In a world surging with anti-Semitism, Islamophobia, and the persecution of Christians, a Muslim is soon to portray Jesus in a film called Killing JesusBased on Bill O’Reilly and Martin Dugard’s bestselling book of the same name, the film seeks to capture the human dynamics and political milieu around the controversial death of Jesus of Nazareth.

Haaz Sleiman, a Lebanese-born American Muslim, was chosen to play the lead as the Jesus character. His selection makes him virtually the first actor of Middle Eastern descent to ever play the role in any mainstream film.

While National Geographic’s attempt at authenticity should be celebrated, the casting of Sleiman has, instead, stirred quite the controversy.

Imagine — in a context where religious tribalism is growing fiercer, a Muslim is embodying the role of a Palestinian Jew and central figure to Christianity. Is this a heretical impossibility or is this a picture of something beautiful?

On Tuesday, I sat down with Haaz to explore the uniqueness of this moment in his career and how the experience of embodying the life and teachings of Jesus has left him forever changed.
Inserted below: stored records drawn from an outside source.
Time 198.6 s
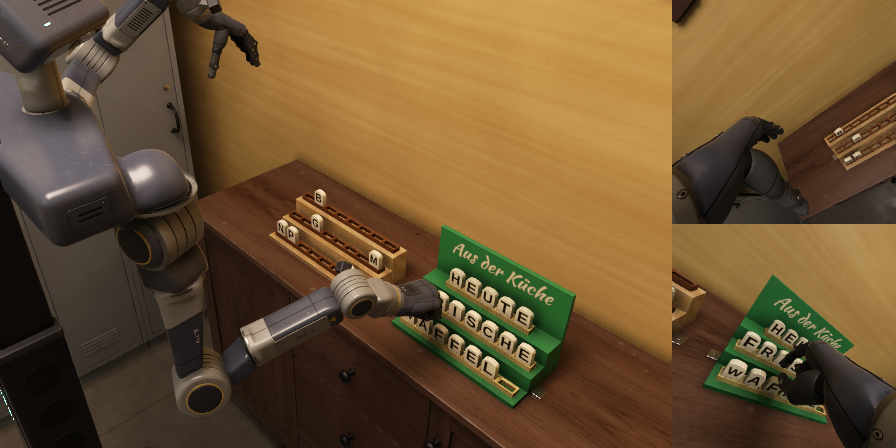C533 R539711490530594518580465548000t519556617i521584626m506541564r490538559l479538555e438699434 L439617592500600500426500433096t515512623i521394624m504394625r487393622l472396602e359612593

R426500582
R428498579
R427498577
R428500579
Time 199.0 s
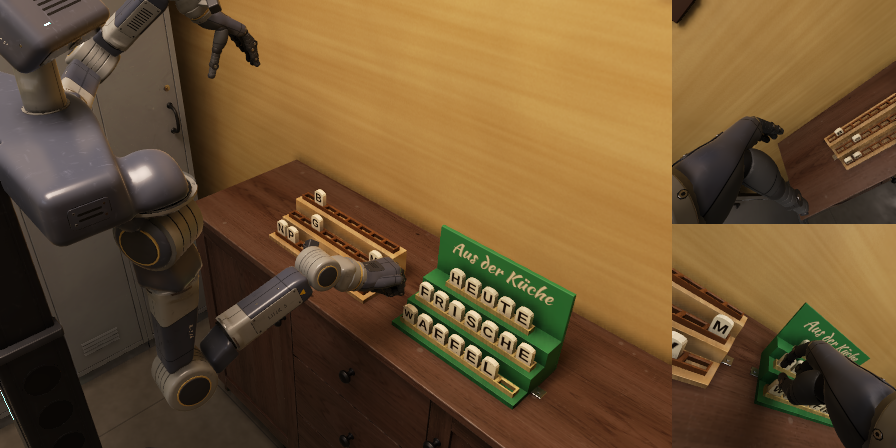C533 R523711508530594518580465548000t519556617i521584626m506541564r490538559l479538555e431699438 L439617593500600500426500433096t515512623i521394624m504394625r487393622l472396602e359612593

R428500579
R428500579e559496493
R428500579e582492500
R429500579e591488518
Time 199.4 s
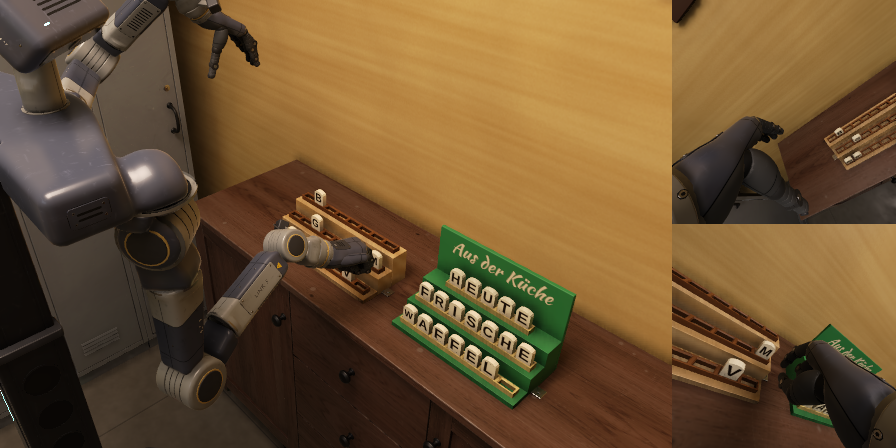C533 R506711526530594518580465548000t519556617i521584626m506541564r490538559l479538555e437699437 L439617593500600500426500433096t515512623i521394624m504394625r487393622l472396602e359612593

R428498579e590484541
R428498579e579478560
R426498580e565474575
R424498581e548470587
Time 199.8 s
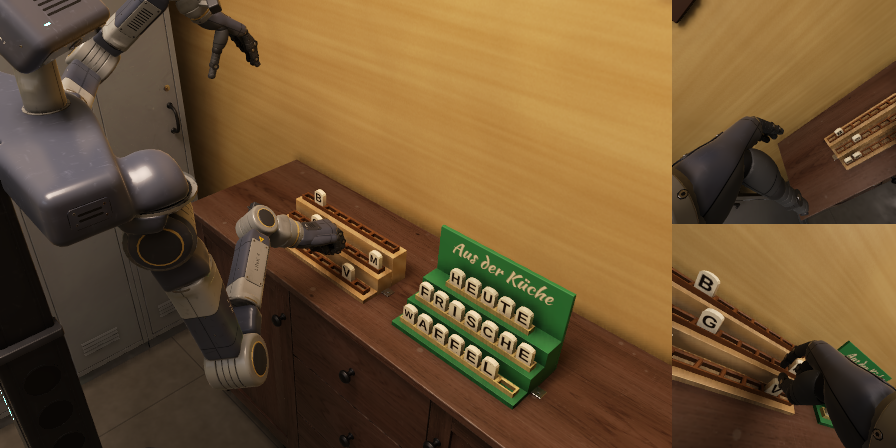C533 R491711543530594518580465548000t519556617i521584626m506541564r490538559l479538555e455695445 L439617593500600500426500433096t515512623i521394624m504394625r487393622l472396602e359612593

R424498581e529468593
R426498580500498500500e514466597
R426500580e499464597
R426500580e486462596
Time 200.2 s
What immediately stood out is the grace with which he is handling the criticism from Jews, Christians, and Muslims alike. Rather than worrying about the controversy, Sleiman feels lucky to have had the opportunity. For him, it was the “ultimate experience as an actor” as he had been “heavily shaped” by Jesus during his childhood. Growing up in a Muslim home, he was taught to revere Jesus as the prophet equal to Mohammed who had come to reveal the beauty and potential of humanity. To play this role gave him a “once-in-a-lifetime opportunity” to “become the character that he truly believes in.”